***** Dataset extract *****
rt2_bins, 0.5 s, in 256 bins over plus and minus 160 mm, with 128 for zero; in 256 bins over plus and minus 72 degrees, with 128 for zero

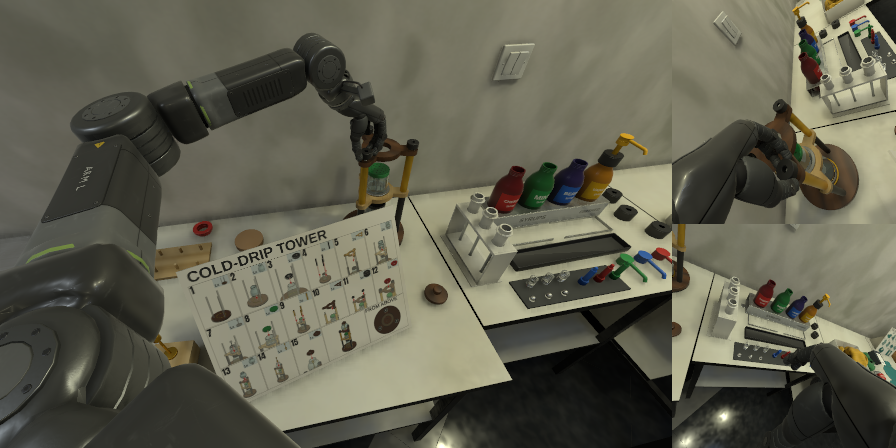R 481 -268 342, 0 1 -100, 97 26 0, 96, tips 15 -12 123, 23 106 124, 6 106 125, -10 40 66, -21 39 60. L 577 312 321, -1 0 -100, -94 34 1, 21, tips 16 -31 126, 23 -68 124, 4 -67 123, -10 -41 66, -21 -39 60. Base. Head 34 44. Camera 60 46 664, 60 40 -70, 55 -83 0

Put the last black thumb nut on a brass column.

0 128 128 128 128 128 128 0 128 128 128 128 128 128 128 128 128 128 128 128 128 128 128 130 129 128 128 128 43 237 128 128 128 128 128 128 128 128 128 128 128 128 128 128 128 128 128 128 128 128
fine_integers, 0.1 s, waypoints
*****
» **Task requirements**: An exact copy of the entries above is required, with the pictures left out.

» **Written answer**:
rt2_bins, 0.5 s, in 256 bins over plus and minus 160 mm, with 128 for zero; in 256 bins over plus and minus 72 degrees, with 128 for zero

R 481 -268 342, 0 1 -100, 97 26 0, 96, tips 15 -12 123, 23 106 124, 6 106 125, -10 40 66, -21 39 60. L 577 312 321, -1 0 -100, -94 34 1, 21, tips 16 -31 126, 23 -68 124, 4 -67 123, -10 -41 66, -21 -39 60. Base. Head 34 44. Camera 60 46 664, 60 40 -70, 55 -83 0

Put the last black thumb nut on a brass column.

0 128 128 128 128 128 128 0 128 128 128 128 128 128 128 128 128 128 128 128 128 128 128 130 129 128 128 128 43 237 128 128 128 128 128 128 128 128 128 128 128 128 128 128 128 128 128 128 128 128
fine_integers, 0.1 s, waypoints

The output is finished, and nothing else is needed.